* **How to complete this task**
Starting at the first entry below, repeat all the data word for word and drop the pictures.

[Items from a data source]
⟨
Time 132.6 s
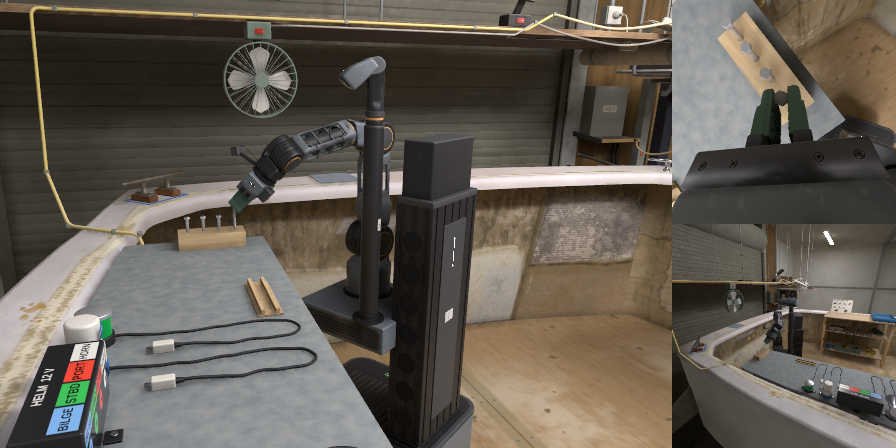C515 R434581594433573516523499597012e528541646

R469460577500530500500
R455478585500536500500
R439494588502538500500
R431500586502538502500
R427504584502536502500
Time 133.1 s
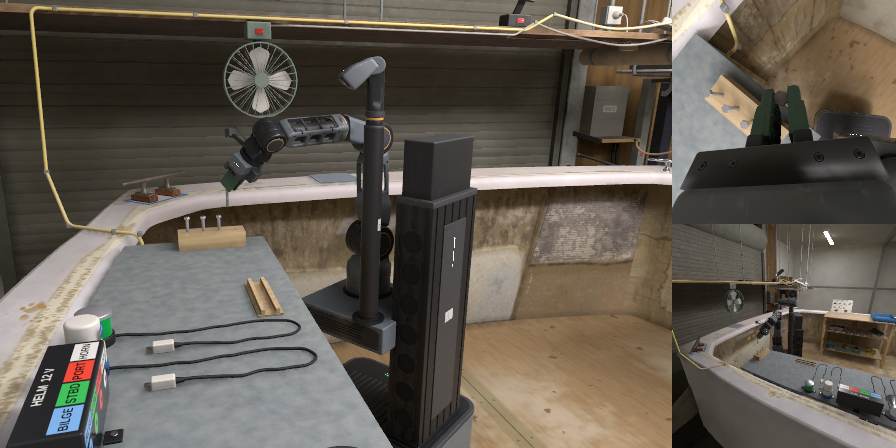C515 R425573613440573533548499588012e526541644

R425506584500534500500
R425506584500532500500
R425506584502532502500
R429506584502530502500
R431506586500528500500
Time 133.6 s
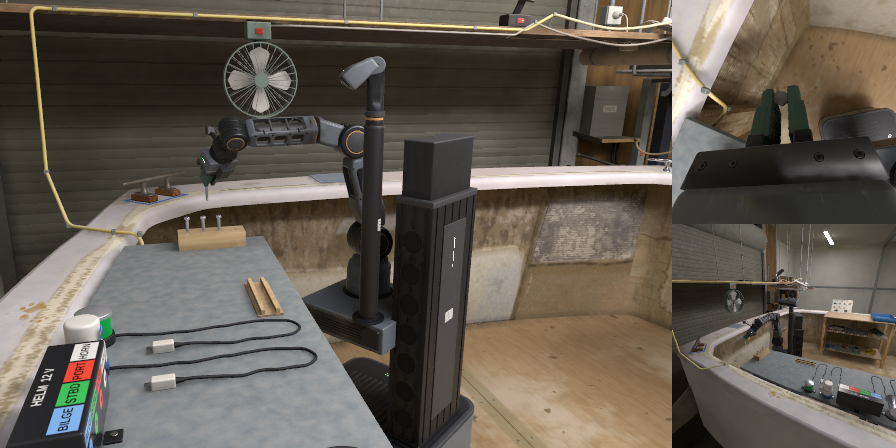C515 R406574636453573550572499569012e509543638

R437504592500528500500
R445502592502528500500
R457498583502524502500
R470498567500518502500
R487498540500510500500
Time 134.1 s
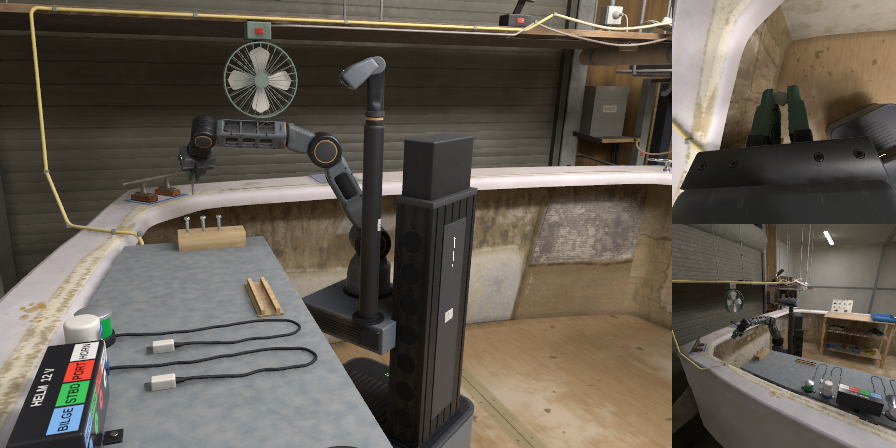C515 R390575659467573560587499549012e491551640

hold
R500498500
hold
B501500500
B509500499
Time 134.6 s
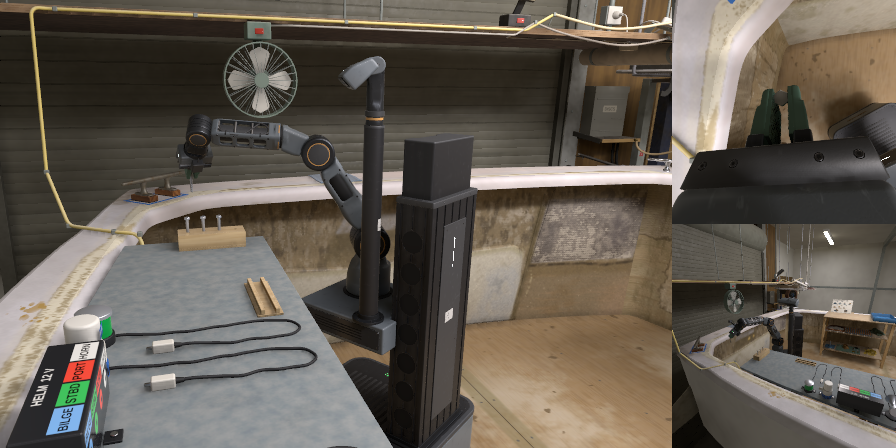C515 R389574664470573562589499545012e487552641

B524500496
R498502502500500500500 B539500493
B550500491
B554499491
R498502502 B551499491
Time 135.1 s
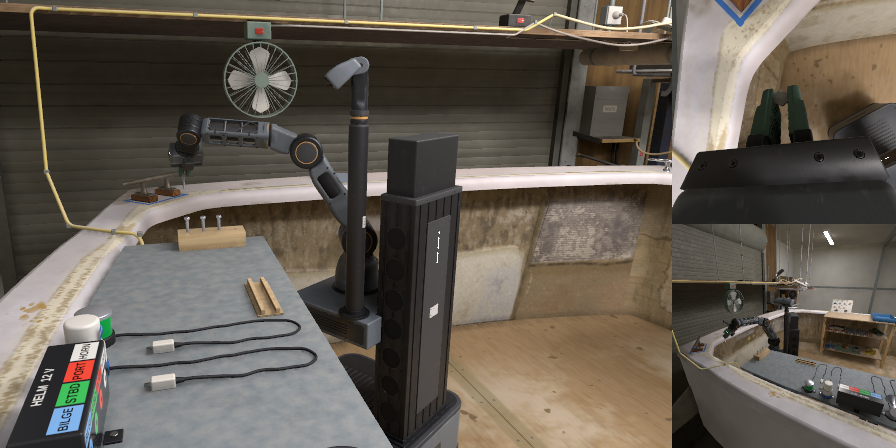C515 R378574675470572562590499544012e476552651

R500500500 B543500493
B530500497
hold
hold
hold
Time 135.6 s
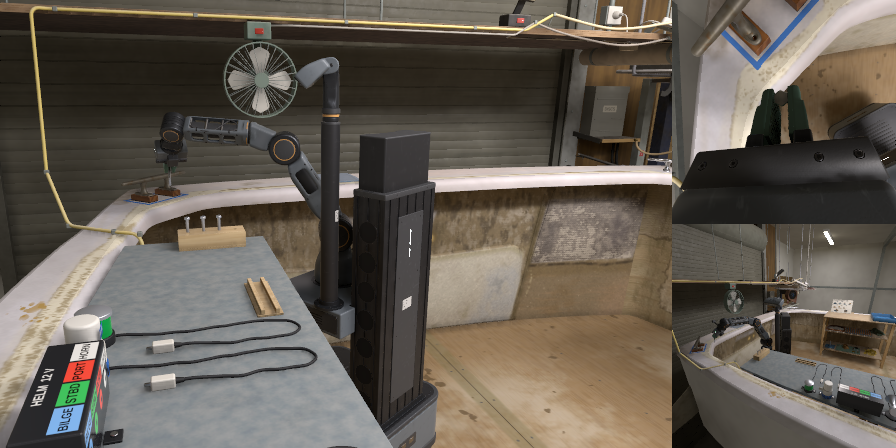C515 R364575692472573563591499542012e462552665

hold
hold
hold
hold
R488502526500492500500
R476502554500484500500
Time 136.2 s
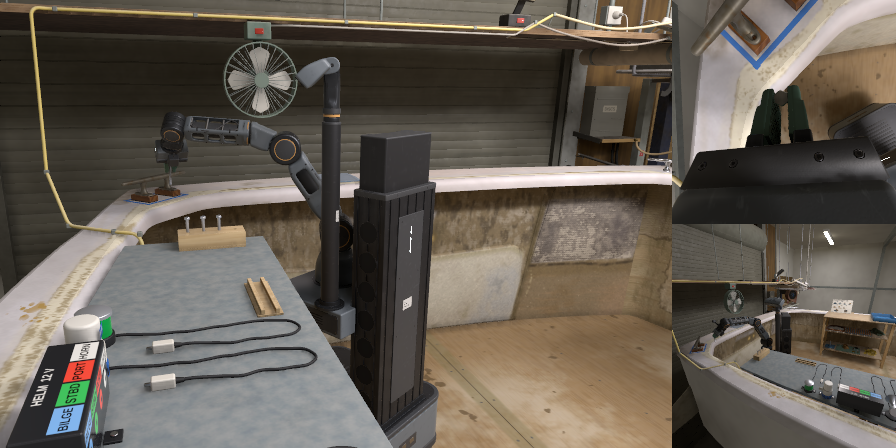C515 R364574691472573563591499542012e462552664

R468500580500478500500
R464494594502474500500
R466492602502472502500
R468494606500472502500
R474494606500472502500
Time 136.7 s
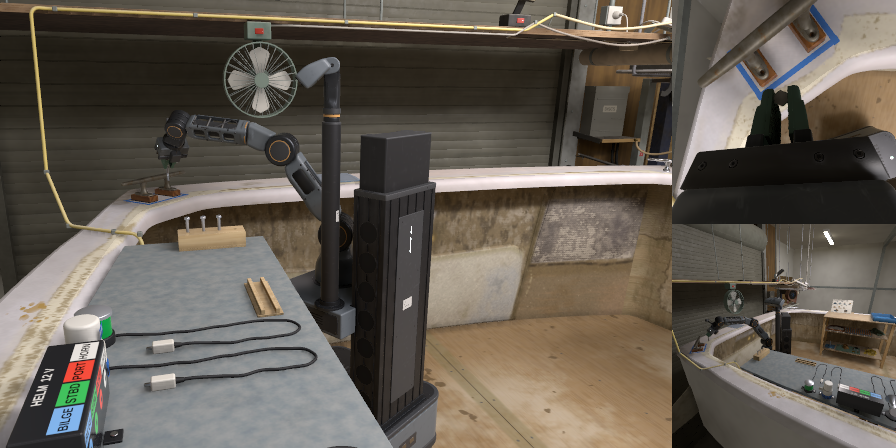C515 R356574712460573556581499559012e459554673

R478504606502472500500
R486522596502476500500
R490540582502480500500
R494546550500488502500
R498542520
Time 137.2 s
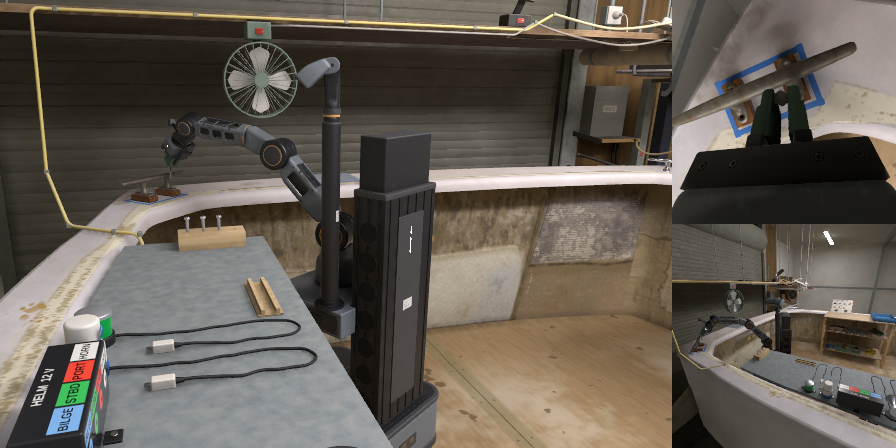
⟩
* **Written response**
Time 132.6 s
C515 R434581594433573516523499597012e528541646

R469460577500530500500
R455478585500536500500
R439494588502538500500
R431500586502538502500
R427504584502536502500
Time 133.1 s
C515 R425573613440573533548499588012e526541644

R425506584500534500500
R425506584500532500500
R425506584502532502500
R429506584502530502500
R431506586500528500500
Time 133.6 s
C515 R406574636453573550572499569012e509543638

R437504592500528500500
R445502592502528500500
R457498583502524502500
R470498567500518502500
R487498540500510500500
Time 134.1 s
C515 R390575659467573560587499549012e491551640

hold
R500498500
hold
B501500500
B509500499
Time 134.6 s
C515 R389574664470573562589499545012e487552641

B524500496
R498502502500500500500 B539500493
B550500491
B554499491
R498502502 B551499491
Time 135.1 s
C515 R378574675470572562590499544012e476552651

R500500500 B543500493
B530500497
hold
hold
hold
Time 135.6 s
C515 R364575692472573563591499542012e462552665

hold
hold
hold
hold
R488502526500492500500
R476502554500484500500
Time 136.2 s
C515 R364574691472573563591499542012e462552664

R468500580500478500500
R464494594502474500500
R466492602502472502500
R468494606500472502500
R474494606500472502500
Time 136.7 s
C515 R356574712460573556581499559012e459554673

R478504606502472500500
R486522596502476500500
R490540582502480500500
R494546550500488502500
R498542520
Time 137.2 s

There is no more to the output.